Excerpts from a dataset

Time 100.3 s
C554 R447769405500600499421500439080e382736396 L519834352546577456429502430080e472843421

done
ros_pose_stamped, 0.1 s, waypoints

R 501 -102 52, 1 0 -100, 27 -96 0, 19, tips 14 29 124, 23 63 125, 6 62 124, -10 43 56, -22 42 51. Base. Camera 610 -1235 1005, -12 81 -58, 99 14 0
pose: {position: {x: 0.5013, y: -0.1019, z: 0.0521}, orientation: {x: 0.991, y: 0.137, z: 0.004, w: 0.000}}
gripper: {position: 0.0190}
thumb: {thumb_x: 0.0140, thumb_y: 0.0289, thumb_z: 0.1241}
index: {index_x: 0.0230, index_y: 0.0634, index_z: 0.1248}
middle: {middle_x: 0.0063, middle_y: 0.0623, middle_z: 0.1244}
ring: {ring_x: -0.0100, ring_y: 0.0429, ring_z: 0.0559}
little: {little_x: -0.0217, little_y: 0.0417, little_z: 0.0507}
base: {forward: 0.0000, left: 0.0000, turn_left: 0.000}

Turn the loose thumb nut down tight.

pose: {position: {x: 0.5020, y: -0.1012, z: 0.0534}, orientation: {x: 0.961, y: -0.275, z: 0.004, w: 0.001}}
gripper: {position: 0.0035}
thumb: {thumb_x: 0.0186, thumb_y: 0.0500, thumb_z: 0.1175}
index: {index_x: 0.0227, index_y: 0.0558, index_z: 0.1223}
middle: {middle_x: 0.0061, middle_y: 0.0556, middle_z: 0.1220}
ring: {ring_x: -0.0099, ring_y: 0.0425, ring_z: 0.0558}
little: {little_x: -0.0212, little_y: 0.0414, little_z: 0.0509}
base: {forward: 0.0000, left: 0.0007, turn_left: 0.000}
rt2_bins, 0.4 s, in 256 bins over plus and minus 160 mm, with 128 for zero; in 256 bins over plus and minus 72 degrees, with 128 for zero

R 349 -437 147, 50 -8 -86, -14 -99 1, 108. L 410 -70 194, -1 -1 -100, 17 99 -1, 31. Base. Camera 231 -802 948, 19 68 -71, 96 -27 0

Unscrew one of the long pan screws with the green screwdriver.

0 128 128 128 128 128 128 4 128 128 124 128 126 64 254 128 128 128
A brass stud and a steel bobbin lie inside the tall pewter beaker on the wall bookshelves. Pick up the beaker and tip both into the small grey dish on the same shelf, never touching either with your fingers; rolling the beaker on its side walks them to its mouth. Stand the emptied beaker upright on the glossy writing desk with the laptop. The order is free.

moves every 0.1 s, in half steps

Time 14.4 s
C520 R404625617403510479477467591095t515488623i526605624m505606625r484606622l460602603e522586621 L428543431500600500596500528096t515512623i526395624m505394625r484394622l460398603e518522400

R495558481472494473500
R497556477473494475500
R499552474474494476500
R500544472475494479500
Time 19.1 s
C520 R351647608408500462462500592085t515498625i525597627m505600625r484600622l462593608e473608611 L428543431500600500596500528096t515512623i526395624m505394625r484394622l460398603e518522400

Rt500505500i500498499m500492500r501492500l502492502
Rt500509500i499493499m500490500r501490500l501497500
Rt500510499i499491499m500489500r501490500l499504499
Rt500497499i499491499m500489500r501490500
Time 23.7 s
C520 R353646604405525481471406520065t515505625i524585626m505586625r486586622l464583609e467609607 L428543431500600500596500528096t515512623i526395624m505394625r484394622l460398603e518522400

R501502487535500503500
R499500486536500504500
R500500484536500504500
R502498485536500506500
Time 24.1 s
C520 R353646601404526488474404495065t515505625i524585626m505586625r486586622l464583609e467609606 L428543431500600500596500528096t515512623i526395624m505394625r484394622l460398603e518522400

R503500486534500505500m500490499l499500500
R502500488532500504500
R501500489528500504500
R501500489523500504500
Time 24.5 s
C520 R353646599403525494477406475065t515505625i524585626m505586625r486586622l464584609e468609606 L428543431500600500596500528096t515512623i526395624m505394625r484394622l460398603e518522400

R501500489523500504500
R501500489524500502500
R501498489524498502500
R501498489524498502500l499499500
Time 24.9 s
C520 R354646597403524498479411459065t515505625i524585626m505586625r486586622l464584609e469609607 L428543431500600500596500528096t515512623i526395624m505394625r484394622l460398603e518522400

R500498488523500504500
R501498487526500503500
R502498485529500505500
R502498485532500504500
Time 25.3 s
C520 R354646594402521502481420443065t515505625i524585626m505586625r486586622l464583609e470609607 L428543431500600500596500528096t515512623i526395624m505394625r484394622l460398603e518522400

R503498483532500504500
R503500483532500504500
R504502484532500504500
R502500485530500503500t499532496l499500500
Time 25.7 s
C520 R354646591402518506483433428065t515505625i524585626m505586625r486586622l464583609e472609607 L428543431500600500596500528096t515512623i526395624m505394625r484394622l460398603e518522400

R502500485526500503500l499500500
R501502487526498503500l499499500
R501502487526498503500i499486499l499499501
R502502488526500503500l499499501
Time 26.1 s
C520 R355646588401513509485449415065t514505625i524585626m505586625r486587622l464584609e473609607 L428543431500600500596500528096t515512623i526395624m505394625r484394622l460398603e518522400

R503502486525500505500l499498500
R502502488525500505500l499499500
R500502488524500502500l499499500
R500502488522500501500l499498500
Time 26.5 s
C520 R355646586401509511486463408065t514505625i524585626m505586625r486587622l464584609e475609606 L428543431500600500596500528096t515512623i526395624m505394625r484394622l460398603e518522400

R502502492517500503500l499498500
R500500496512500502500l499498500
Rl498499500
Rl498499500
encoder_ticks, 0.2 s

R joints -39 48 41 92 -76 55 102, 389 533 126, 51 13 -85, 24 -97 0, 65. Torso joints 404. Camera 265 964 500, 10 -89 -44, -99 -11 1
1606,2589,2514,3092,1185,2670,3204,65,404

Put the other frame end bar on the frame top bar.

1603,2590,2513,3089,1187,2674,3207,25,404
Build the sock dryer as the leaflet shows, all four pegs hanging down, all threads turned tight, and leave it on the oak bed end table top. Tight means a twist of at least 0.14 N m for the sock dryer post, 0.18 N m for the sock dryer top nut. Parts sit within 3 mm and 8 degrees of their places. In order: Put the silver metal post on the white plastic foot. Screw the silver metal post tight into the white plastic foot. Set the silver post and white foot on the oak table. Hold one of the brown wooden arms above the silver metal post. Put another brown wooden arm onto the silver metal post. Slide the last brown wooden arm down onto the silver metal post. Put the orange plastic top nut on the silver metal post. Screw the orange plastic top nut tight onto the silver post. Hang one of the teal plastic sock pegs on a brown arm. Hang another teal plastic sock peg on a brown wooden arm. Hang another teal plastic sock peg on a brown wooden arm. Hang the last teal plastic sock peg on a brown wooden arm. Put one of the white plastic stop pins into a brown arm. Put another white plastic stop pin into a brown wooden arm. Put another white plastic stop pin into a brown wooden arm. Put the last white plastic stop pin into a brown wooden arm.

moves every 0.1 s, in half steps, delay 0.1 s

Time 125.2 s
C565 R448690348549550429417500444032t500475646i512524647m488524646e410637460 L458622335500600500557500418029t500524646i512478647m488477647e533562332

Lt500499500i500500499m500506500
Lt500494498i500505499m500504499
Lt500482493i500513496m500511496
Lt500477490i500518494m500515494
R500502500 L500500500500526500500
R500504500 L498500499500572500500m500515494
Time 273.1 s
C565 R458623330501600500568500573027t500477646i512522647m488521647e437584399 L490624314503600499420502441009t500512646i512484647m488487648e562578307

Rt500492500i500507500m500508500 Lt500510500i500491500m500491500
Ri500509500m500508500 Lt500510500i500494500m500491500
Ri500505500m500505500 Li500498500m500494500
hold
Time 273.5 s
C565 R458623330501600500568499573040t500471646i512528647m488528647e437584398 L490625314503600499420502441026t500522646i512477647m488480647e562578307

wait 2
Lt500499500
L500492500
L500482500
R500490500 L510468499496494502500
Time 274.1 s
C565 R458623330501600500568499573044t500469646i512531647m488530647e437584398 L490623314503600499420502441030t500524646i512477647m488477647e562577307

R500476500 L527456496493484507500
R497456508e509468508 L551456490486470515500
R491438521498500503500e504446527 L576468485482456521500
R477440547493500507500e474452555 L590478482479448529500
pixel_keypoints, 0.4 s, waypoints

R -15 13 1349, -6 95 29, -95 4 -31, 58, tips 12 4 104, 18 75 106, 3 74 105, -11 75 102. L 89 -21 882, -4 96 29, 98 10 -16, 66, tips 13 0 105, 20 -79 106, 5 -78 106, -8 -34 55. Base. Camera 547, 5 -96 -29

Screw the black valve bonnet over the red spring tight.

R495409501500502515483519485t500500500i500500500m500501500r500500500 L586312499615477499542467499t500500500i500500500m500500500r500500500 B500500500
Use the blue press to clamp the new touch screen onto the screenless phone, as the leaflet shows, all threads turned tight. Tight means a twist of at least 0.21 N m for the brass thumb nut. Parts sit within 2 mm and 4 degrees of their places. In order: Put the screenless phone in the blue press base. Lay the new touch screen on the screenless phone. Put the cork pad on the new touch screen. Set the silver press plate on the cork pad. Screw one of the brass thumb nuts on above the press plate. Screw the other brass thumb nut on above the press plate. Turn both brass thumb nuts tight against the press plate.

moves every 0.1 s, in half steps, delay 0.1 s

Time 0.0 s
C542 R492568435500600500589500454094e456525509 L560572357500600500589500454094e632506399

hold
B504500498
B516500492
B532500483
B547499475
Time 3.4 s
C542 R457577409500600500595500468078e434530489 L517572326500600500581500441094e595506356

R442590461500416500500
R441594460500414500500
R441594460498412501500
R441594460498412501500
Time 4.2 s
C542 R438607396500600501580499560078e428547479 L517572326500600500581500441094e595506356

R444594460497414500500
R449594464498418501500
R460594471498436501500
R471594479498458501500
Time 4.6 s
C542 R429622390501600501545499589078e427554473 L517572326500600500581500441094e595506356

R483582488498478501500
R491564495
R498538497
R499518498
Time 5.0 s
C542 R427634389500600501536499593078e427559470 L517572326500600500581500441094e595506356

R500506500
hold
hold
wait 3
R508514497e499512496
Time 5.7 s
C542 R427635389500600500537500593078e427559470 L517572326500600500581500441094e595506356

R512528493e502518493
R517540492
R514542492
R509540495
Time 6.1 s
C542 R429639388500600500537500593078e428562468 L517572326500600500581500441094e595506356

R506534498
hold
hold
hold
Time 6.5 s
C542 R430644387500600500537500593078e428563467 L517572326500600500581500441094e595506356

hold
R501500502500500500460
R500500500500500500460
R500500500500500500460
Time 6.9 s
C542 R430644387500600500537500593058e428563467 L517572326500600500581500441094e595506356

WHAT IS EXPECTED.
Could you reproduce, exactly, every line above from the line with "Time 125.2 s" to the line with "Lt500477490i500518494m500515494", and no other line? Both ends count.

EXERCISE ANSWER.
Time 125.2 s
C565 R448690348549550429417500444032t500475646i512524647m488524646e410637460 L458622335500600500557500418029t500524646i512478647m488477647e533562332

Lt500499500i500500499m500506500
Lt500494498i500505499m500504499
Lt500482493i500513496m500511496
Lt500477490i500518494m500515494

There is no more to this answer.